Background And Reason For The Amendment

We are a research and development company. Our principal executive offices are located at 469 Jean-Talon West, 3rd Floor,   Montreal, Quebec, Canada H3N 1R4. Our telephone number is (514) 764-9698.

In order for us to continue to implement our current business plan and expand our line of business, we need to secure additional financing. In order to attract new financing without incurring significant debt on our books, we need to have the flexibility to offer additional shares of our Common or Preferred Stock in order to attract these investors. As of the date of this Information Statement we have 274,431,909 Common Shares issued and outstanding, along with 71,689,112 shares of our Common Stock reserved for issuance underlying convertible notes. In addition, we are committed to issuing 321,305,416 shares of our Common Stock for conversion of two promissory notes totaling $835,394 held by a related party.  We also had 500,000 shares of Series B Preferred Stock issued and outstanding. Each share of Series B Preferred Stock is entitled to 1,000 votes on all matters submitted to a vote of our shareholders. The Series B Preferred Stock is not convertible into any of our Common Shares.

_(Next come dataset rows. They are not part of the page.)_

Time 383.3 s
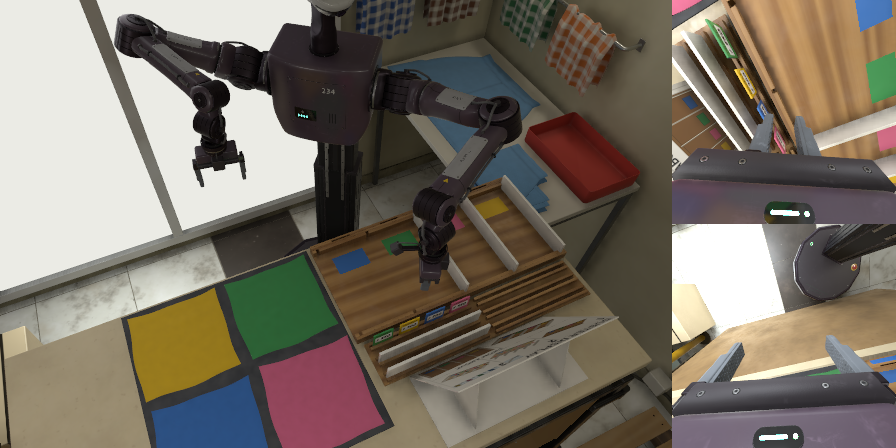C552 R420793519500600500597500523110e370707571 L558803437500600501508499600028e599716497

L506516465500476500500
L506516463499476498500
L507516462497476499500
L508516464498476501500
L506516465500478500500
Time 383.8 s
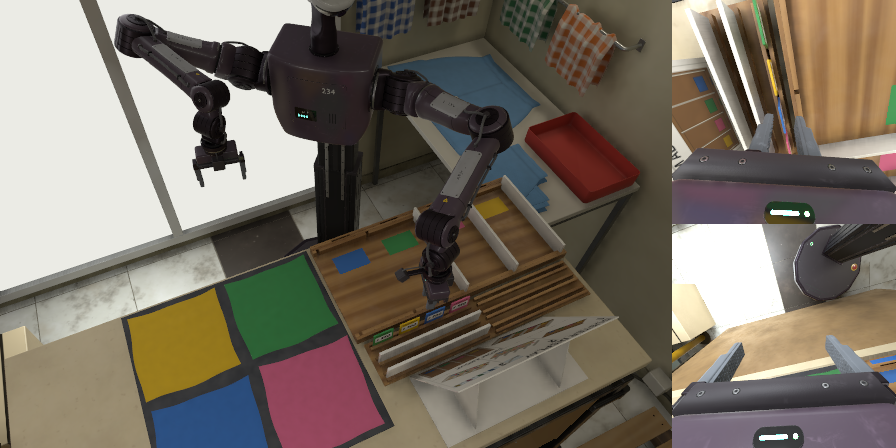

On May 30, 2016, our Board of Directors and the consenting stockholder adopted and approved a resolution to effect an amendment to our Articles of Incorporation to increase the number of shares of authorized Common Stock from 500,000,000 to 3,000,000,000 and authorized Preferred Shares from 5,000,000, to 30,000,000 shares. Such amendment is referred to herein as the “Authorized Shares Amendment.” As a result of the Authorized Shares Amendment, we will have 3,000,000,000 shares of Common Stock authorized for issuance, of which 2,332,573,563 shares will be available for issuance and 30,000,000 shares of Preferred Stock authorized for issuance, of which 29,500,000 shares will be available for issuance. Our Board of Directors will be able to authorize the issuance of the additional shares of Common and/or Preferred Stock without seeking further action or vote of our stockholders.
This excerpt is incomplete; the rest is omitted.